[LLVMdev] [PATCH] Minor typos corrected in docs

Ralph Campbell ralph.campbell at broadcom.com
Thu Feb 19 10:38:43 PST 2015


I was reading various documents in the llvm/docs/ directory and found a few minor typos.
I don't have write access so if someone could apply these for me, that would be great.

---

Index: docs/LangRef.rst
===================================================================
--- docs/LangRef.rst        (revision 228410)
+++ docs/LangRef.rst     (working copy)
@@ -368,7 +368,7 @@
     The idea behind this convention is to support calls to runtime functions
     that have a hot path and a cold path. The hot path is usually a small piece
-    of code that doesn't many registers. The cold path might need to call out to
+    of code that doesn't use many registers. The cold path might need to call out to
     another function and therefore only needs to preserve the caller-saved
     registers, which haven't already been saved by the caller. The
     `PreserveMost` calling convention is very similar to the `cold` calling
@@ -521,7 +521,7 @@
Global variables define regions of memory allocated at compilation time
instead of run-time.
-Global variables definitions must be initialized.
+Global variable definitions must be initialized.
 Global variables in other translation units can also be declared, in which
case they don't have an initializer.
@@ -666,7 +666,7 @@
 LLVM allows an explicit section to be specified for functions. If the
target supports it, it will emit functions to the section specified.
-Additionally, the function can placed in a COMDAT.
+Additionally, the function can be placed in a COMDAT.
 An explicit alignment may be specified for a function. If not present,
or if the alignment is set to zero, the alignment of the function is set
@@ -674,7 +674,7 @@
is specified, the function is forced to have at least that much
alignment.
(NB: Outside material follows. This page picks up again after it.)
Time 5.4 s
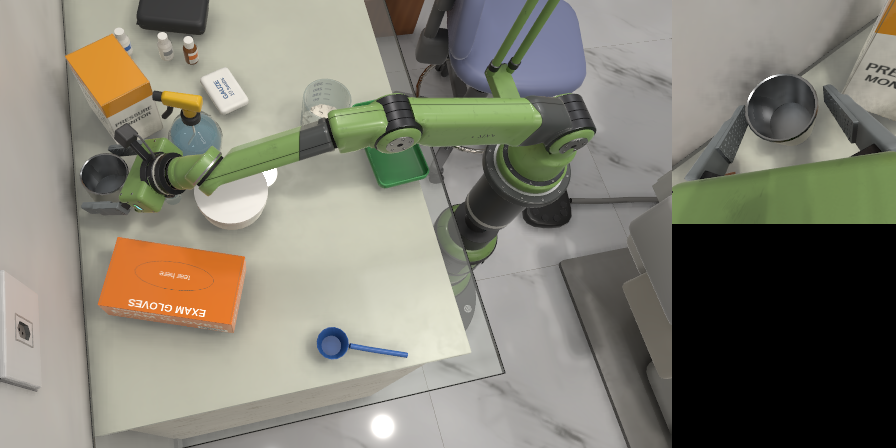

All alignments must be a power of 2.
-If the ``unnamed_addr`` attribute is given, the address is know to not
+If the ``unnamed_addr`` attribute is given, the address is known to not
be significant and two identical functions can be merged.
 Syntax::
@@ -716,7 +716,7 @@
``linkonce_odr``, ``weak_odr``, ``external``. Note that some system linkers
might not correctly handle dropping a weak symbol that is aliased.
-Alias that are not ``unnamed_addr`` are guaranteed to have the same address as
+Aliases that are not ``unnamed_addr`` are guaranteed to have the same address as
the aliasee expression. ``unnamed_addr`` ones are only guaranteed to point
to the same content.
@@ -1779,7 +1779,7 @@
 LLVM IR floating-point binary ops (:ref:`fadd <i_fadd>`,
:ref:`fsub <i_fsub>`, :ref:`fmul <i_fmul>`, :ref:`fdiv <i_fdiv>`,
-:ref:`frem <i_frem>`) have the following flags that can set to enable
+:ref:`frem <i_frem>`) have the following flags that can be set to enable
otherwise unsafe floating point operations
 ``nnan``
Index: docs/CodeGenerator.rst
===================================================================
--- docs/CodeGenerator.rst        (revision 227370)
+++ docs/CodeGenerator.rst     (working copy)
@@ -1340,7 +1340,7 @@
If the indirect strategy is used, after all the virtual registers have been
mapped to physical registers or stack slots, it is necessary to use a spiller
object to place load and store instructions in the code. Every virtual that has
-been mapped to a stack slot will be stored to memory after been defined and will
+been mapped to a stack slot will be stored to memory after being defined and will
be loaded before being used. The implementation of the spiller tries to recycle
load/store instructions, avoiding unnecessary instructions. For an example of
how to invoke the spiller, see ``RegAllocLinearScan::runOnMachineFunction`` in
@@ -1353,7 +1353,7 @@
instructions are three address instructions. That is, each instruction is
expected to define at most one register, and to use at most two registers.
However, some architectures use two address instructions. In this case, the
-defined register is also one of the used register. For instance, an instruction
+defined register is also one of the used registers. For instance, an instruction
such as ``ADD %EAX, %EBX``, in X86 is actually equivalent to ``%EAX = %EAX +
%EBX``.
@@ -1578,7 +1578,7 @@
    correspond to. The MCInsts that are generated by this are fed into the
    instruction printer or the encoder.
-Finally, at your choosing, you can also implement an subclass of MCCodeEmitter
+Finally, at your choosing, you can also implement a subclass of MCCodeEmitter
which lowers MCInst's into machine code bytes and relocations.  This is
important if you want to support direct .o file emission, or would like to
implement an assembler for your target.